Most importantly, I think the HiLIFE grant provides an unique opportunity to look and think outside of the Finnish university box. To me it gave the chance to develop my skills in computational biology and encounter the challenges of genomics in exotic non-model organisms. I recommend all eligible to apply in the next round!”

Jemina Huuskonen

Jemina Huuskonen

“I will be studying population dynamics and infection biology of Salmonella enterica serovar Typhimurium. I’m fascinated by host-pathogen interactions as well as the relationship between our microbiota and pathogenic bacteria.

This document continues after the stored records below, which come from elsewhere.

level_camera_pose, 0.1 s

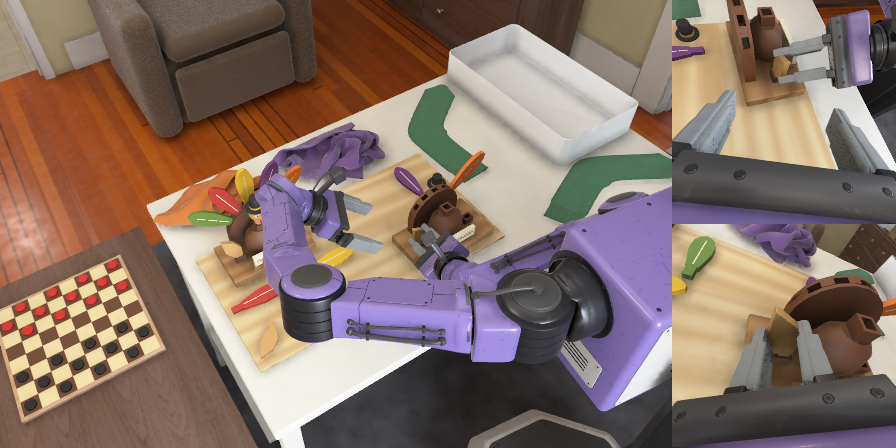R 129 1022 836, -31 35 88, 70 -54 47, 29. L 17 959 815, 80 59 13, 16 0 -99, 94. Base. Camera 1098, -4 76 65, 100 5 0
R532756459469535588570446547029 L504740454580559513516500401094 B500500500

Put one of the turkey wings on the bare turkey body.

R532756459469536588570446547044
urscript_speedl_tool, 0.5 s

Salmonella is one of the most common pathogens causing diarrhoeal disease and food poisoning globally causing human suffering and major economical losses each year. Even though the infection is usually mild and passes quickly, salmonellosis can be life threatening for individuals belonging to risk groups (infants, elderly, immunocompromised, malnourished and hospitalized). As antimicrobial resistant strains of Salmonella grow more common, understanding the mechanisms Salmonella infection become increasingly important for global health.”

Elina Rantonen

Elina Rantonen

In my project, I’ll be looking into the occurrence of Chelonid Herpesvirus 5 in the viscera of healthy and fibropapillomatous green sea turtles (Chelonia mydas). 

Sea turtle fibropapillomatosis a debilitating disease causing cutaneous and visceral tumor growth in sea turtles. In many previous studies, a herpesvirus species (ChHV-5) has been associated with the tumour growth, but the full pathogenetic mechanisms still remain unknown. In my project, I will be using qPCR molecular techniques to investigate viral loads in the renal tissue of healthy and affected turtles in an effort to better understand the spread and latency patterns of the virus.

Although the disease can affect all sea turtle species, green sea turtles are by far the most touched. Fibropapillomatosis occurences in the species have been characterized to have panzootic proportions, and it has continuously remained the leading reason for green sea turtle strandings in many locations. Green sea turtles are currently classified as endangered in the IUCN red list, and a better understanding of the pathogenesis and epidemiology of this ubiquitous disease is important both for the smart planning of future protection efforts as well as for the rehabilitation centers faced with the care of individual affected turtles. I’m beyond excited to help gather information that might help us better protect these creatures in the future.